To support these and other initiatives, Goldberg has raised over $70 million dollars in external funding, including an ongoing Mellon endowment. He also secured grants and gifts for systemwide programming in Latin American Studies, Sikh Studies, and humanities and work. UCHRI’s 2022-23 initiative, Refuge and Its Refusals, is funded in part by an endowment that Goldberg raised for cross-campus work in Jewish Studies and another Mellon grant Goldberg raised.
Throughout his tenure, Goldberg continually fine-tuned the funding opportunities offered through the UCHRI in order to nurture new directions in research while also meeting the evolving needs of UC faculty and graduate students and expanding the pool of grantees. Reflecting on Goldberg’s commitment to building the broadest possible community of humanities researchers, Wendy Brown shares that David “did not gesture toward ‘diversity, equity and inclusion,’ but went after it in a deep, substantive way. He brought scholars of color into UCHRI projects and made them feel at home in the institution. He had an international outlook and also made that fundamental to the institution. These things were transformational, both for HRI and as a model for humanities research.”
Seeking new ways to connect diverse faculty from different campuses, Goldberg launched a grant stream called Faculty Working Groups. Melissa Wilcox (UCR), who convened a cohort on Queer and Trans Studies in Religion, notes that UCHRI funding “allowed us to dream bigger, to build not what was possible but what was right” (Foundry Interview). To further this kind of collaboration, we are increasing the funding for Faculty Working Groups and we are also making these grants renewable.
During his tenure at the UCHRI, Goldberg was always looking for new partners and platforms for public work. In 2019, Compose LA, billed as “a showcase of composers, musicians, and ideas,” held events across Los Angeles, in partnership with the LA Mayoral Office of Culture. Goldberg placed the series at “the interface of music, sound, culture, and ideas concerning the musical and the racial.” Featured artists included jazz flautist and composer Nicole Mitchell (formerly of UCI) collaborating with UCHRI Board member Josh Kun, Red Bull Music, and Kaleidoscope Chamber Ensemble as well as Vijay Gupta and Street Symphony.

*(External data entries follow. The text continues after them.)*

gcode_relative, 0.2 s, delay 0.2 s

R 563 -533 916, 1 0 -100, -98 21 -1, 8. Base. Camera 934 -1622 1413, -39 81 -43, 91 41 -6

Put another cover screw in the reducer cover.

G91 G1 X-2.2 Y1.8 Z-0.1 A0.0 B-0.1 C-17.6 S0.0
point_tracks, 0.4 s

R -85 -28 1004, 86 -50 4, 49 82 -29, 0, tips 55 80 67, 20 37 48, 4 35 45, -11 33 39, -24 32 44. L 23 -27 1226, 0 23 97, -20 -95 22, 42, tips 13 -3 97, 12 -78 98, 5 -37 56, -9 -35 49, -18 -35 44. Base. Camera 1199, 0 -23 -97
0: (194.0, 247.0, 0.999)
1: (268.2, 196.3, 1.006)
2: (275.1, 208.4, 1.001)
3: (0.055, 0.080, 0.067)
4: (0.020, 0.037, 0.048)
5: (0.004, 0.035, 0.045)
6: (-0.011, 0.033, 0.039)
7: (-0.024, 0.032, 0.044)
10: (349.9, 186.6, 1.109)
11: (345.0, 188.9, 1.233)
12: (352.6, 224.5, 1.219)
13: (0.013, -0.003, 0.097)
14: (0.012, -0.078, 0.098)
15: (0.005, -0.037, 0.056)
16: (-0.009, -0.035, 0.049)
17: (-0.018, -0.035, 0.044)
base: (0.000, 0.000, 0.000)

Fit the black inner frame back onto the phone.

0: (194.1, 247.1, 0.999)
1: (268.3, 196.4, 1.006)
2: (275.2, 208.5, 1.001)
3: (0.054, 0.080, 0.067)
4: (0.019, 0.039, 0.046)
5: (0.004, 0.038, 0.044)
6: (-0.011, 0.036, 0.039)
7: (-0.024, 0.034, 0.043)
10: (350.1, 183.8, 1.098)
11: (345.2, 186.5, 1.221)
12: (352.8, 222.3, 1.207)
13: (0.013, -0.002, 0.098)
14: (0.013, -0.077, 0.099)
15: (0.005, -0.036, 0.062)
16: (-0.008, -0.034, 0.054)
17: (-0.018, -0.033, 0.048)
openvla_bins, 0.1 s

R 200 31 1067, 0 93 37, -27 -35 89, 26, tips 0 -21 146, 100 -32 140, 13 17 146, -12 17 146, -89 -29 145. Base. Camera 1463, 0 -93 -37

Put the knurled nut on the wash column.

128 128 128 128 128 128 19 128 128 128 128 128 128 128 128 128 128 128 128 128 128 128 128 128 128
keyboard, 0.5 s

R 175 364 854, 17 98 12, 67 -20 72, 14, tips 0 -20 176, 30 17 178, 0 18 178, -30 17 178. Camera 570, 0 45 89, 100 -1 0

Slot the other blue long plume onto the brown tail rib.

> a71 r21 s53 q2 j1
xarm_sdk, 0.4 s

As a grant writer and grantmaker, as a scholar and mentor, and as an institution builder, David Theo Goldberg continues to stretch the horizons of the humanities in California and on national and global stages (his next book, on the politics of Critical Race Theory, will appear in mid-2023). In the words of artist Isaac Julien (UCSC), Goldberg has “kept the critical part of the humanities alive.” Please join us in continuing that work.